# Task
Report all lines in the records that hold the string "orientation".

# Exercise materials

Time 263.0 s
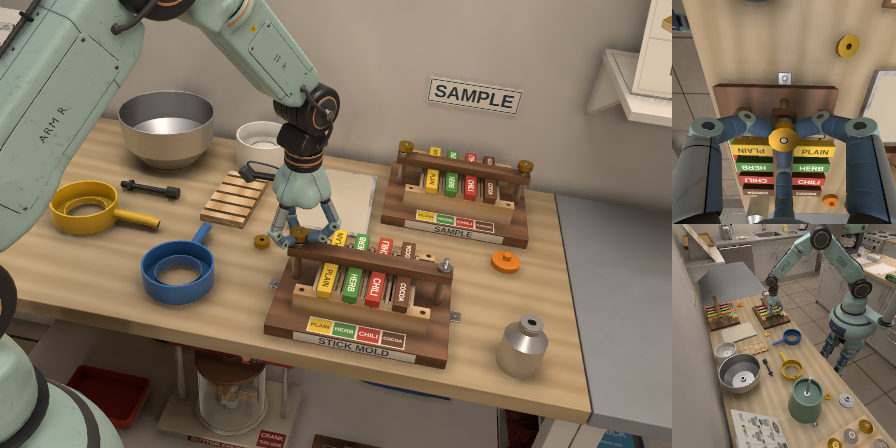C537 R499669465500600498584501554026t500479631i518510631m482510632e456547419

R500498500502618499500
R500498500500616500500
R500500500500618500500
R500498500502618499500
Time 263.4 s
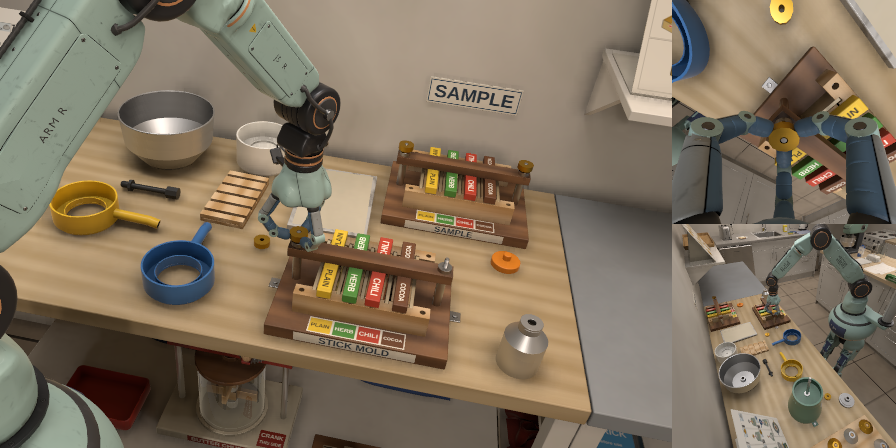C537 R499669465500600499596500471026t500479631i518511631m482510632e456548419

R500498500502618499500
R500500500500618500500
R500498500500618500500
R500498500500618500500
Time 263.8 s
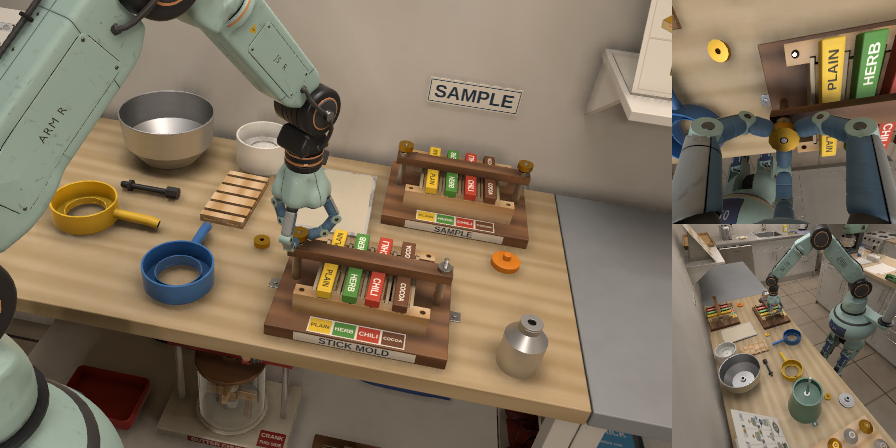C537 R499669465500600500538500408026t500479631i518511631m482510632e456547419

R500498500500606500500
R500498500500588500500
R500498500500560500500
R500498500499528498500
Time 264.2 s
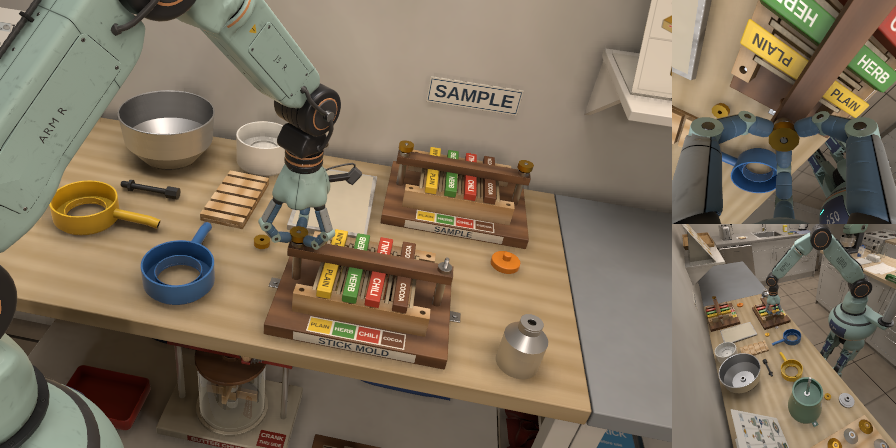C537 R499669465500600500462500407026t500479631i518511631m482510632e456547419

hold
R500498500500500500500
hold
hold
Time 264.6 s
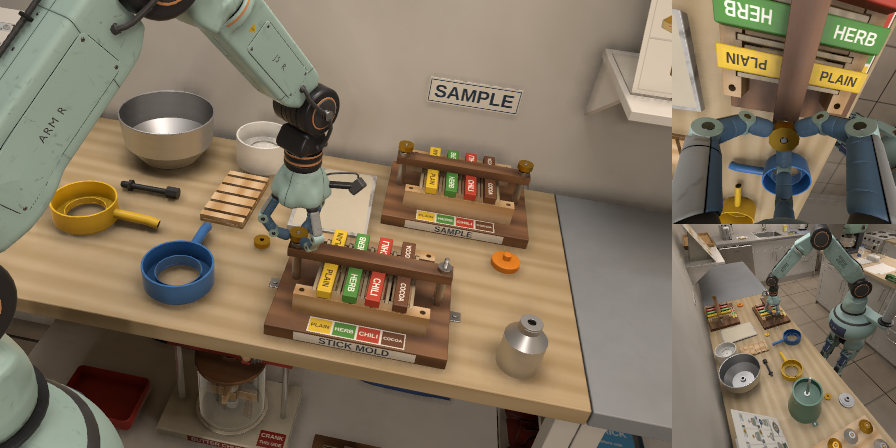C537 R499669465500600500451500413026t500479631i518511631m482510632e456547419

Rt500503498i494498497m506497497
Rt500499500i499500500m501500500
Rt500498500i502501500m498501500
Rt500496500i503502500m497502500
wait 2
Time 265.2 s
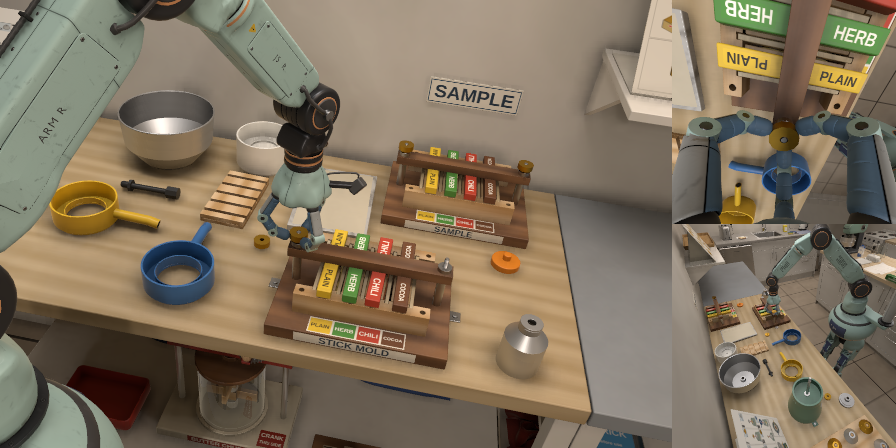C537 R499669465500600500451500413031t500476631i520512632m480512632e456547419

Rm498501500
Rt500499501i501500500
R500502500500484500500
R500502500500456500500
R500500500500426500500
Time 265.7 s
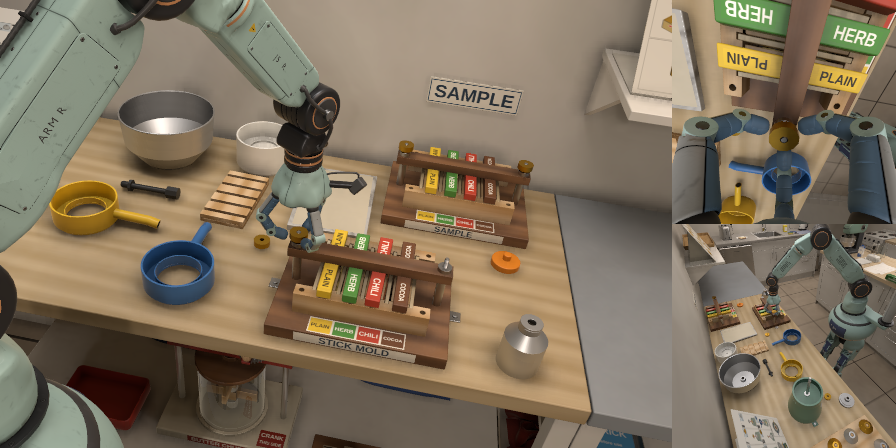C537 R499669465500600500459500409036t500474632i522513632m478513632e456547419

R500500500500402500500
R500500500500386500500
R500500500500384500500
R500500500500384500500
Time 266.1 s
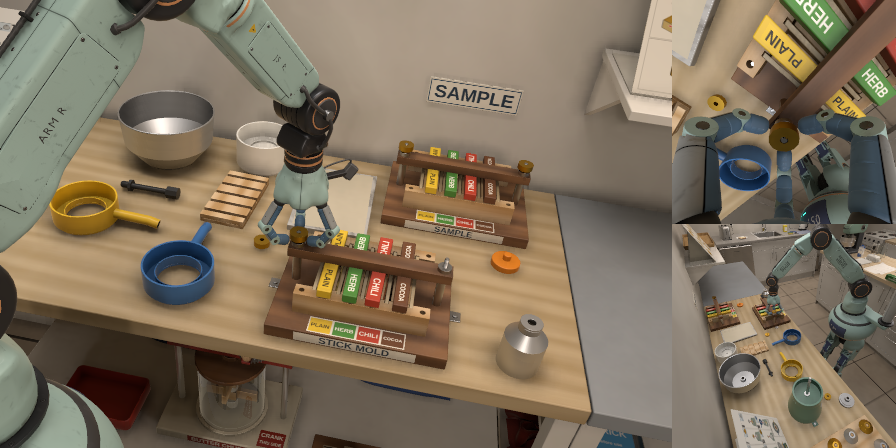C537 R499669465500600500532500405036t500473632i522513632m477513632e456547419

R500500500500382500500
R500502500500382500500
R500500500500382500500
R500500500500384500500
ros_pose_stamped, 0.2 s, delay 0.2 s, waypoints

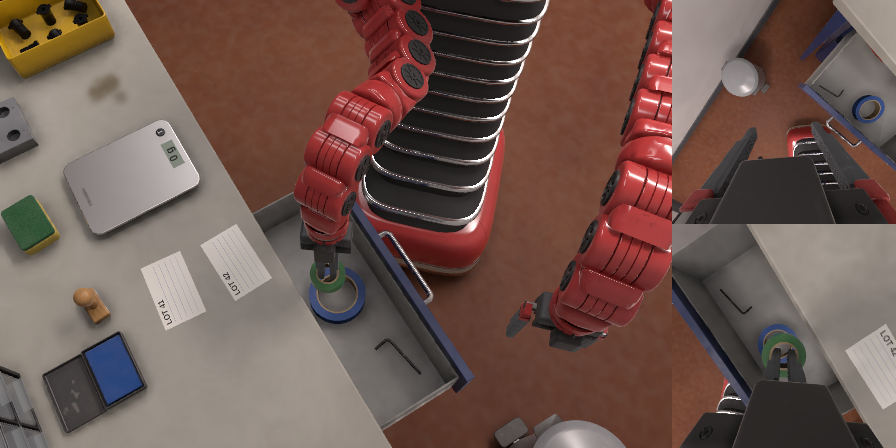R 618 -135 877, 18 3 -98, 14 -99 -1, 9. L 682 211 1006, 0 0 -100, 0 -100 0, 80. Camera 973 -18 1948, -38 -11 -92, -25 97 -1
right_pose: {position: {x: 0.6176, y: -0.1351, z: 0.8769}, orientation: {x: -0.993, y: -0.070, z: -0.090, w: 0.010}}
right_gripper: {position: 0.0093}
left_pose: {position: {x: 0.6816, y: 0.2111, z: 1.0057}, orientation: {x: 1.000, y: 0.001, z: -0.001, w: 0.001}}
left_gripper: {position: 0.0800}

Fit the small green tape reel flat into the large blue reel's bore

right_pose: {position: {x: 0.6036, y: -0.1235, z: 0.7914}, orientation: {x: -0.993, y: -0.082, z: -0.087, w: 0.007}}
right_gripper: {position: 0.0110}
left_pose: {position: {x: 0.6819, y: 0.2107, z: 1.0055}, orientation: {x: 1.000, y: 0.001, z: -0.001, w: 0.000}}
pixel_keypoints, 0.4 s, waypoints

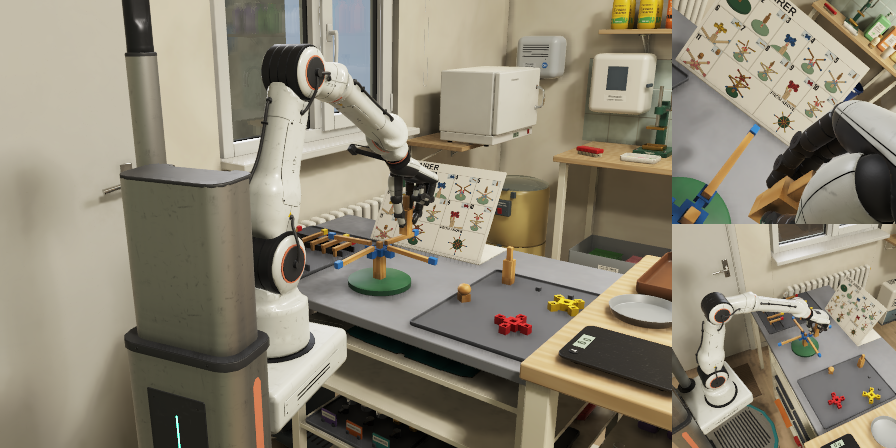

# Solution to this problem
right_pose: {position: {x: 0.6176, y: -0.1351, z: 0.8769}, orientation: {x: -0.993, y: -0.070, z: -0.090, w: 0.010}}
left_pose: {position: {x: 0.6816, y: 0.2111, z: 1.0057}, orientation: {x: 1.000, y: 0.001, z: -0.001, w: 0.001}}
right_pose: {position: {x: 0.6036, y: -0.1235, z: 0.7914}, orientation: {x: -0.993, y: -0.082, z: -0.087, w: 0.007}}
left_pose: {position: {x: 0.6819, y: 0.2107, z: 1.0055}, orientation: {x: 1.000, y: 0.001, z: -0.001, w: 0.000}}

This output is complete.